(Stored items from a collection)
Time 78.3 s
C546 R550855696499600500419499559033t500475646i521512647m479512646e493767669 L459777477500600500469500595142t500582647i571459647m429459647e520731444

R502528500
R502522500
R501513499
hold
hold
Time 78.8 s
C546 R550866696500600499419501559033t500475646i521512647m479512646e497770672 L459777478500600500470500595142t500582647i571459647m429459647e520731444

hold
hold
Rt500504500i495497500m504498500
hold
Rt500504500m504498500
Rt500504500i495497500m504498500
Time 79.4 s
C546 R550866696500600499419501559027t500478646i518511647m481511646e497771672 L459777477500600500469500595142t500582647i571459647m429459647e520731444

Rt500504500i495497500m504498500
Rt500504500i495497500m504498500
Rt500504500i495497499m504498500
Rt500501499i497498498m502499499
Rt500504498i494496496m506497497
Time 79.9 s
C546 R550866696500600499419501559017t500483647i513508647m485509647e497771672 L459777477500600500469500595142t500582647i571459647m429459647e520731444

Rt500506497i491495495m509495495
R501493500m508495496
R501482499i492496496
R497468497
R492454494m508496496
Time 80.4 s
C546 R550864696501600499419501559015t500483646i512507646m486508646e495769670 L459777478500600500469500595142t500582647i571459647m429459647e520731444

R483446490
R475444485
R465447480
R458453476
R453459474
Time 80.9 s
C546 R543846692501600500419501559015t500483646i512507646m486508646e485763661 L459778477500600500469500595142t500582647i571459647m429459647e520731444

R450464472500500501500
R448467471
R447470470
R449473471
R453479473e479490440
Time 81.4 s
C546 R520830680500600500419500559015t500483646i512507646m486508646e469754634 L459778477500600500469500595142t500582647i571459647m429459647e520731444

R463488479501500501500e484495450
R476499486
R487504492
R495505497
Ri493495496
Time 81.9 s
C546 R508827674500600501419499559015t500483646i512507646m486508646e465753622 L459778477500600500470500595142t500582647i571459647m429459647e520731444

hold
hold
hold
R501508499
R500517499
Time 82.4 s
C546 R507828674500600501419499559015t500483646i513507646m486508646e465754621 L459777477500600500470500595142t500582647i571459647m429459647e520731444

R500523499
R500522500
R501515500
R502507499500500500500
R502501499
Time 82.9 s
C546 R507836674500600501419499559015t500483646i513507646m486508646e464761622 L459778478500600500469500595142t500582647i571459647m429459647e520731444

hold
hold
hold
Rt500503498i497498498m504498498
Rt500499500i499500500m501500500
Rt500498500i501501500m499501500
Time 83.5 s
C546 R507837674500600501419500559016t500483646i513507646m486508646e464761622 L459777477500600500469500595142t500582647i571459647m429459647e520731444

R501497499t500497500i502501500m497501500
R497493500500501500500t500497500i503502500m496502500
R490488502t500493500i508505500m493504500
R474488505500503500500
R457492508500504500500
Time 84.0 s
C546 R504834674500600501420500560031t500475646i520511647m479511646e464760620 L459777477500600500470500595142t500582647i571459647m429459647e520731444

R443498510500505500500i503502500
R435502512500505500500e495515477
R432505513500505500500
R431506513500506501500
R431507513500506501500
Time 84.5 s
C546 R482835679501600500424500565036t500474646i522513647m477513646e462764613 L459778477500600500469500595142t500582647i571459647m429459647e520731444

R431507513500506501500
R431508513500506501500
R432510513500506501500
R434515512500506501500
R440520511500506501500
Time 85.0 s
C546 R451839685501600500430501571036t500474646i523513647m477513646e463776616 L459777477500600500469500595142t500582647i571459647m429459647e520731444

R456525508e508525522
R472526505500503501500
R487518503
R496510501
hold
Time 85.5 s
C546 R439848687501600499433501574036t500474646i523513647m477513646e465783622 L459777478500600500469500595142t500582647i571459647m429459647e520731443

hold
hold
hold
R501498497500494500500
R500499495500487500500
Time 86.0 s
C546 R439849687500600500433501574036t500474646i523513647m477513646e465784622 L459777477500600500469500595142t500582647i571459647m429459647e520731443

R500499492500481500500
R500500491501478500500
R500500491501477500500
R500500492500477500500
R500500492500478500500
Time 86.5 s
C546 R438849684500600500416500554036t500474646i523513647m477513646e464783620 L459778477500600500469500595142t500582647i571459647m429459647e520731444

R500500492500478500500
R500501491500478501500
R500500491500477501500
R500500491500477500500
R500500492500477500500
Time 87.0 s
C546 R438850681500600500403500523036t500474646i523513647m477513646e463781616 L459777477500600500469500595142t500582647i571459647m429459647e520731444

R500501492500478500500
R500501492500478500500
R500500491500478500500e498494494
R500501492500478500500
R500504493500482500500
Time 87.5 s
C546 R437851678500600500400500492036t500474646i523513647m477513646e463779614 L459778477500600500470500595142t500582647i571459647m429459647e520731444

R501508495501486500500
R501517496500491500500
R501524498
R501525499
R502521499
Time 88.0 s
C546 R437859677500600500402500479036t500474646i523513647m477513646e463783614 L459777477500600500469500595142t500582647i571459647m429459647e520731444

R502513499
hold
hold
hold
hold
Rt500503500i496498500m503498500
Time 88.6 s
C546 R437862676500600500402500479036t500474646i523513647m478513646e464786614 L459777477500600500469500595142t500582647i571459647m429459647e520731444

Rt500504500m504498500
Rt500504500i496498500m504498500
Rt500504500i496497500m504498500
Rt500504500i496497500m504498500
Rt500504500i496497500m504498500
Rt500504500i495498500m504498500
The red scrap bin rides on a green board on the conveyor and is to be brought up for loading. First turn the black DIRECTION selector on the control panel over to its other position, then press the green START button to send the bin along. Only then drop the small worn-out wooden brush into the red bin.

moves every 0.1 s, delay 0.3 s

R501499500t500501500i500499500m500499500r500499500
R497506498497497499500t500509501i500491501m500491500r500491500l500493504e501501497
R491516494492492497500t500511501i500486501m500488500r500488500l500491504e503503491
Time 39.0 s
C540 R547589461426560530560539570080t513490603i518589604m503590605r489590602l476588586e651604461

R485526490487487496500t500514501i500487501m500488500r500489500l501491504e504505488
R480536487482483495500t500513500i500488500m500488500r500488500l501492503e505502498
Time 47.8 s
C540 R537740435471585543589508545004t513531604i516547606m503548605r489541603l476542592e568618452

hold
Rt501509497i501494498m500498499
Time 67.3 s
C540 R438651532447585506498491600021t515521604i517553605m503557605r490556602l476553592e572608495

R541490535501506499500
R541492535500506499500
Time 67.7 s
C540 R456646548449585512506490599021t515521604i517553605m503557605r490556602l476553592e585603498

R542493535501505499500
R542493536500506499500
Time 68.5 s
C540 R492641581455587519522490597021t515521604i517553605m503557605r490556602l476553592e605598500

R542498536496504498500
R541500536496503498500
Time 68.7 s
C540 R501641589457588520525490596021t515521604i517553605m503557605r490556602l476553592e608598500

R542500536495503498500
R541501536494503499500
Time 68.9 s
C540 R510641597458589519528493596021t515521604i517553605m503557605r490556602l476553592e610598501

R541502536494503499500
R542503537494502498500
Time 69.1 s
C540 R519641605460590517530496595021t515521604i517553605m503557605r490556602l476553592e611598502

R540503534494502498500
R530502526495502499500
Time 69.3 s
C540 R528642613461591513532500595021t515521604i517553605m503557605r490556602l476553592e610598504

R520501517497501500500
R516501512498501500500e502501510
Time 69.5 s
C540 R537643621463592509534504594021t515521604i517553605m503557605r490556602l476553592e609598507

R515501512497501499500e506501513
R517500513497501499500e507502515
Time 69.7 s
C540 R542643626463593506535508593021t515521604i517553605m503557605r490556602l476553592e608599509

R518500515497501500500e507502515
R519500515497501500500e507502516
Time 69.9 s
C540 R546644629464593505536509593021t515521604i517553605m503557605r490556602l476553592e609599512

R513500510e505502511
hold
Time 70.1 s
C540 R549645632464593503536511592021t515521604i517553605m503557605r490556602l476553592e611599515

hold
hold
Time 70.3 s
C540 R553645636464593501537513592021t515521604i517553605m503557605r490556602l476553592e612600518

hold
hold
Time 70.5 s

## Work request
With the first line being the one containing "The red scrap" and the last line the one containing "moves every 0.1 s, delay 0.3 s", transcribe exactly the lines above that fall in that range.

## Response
The red scrap bin rides on a green board on the conveyor and is to be brought up for loading. First turn the black DIRECTION selector on the control panel over to its other position, then press the green START button to send the bin along. Only then drop the small worn-out wooden brush into the red bin.

moves every 0.1 s, delay 0.3 s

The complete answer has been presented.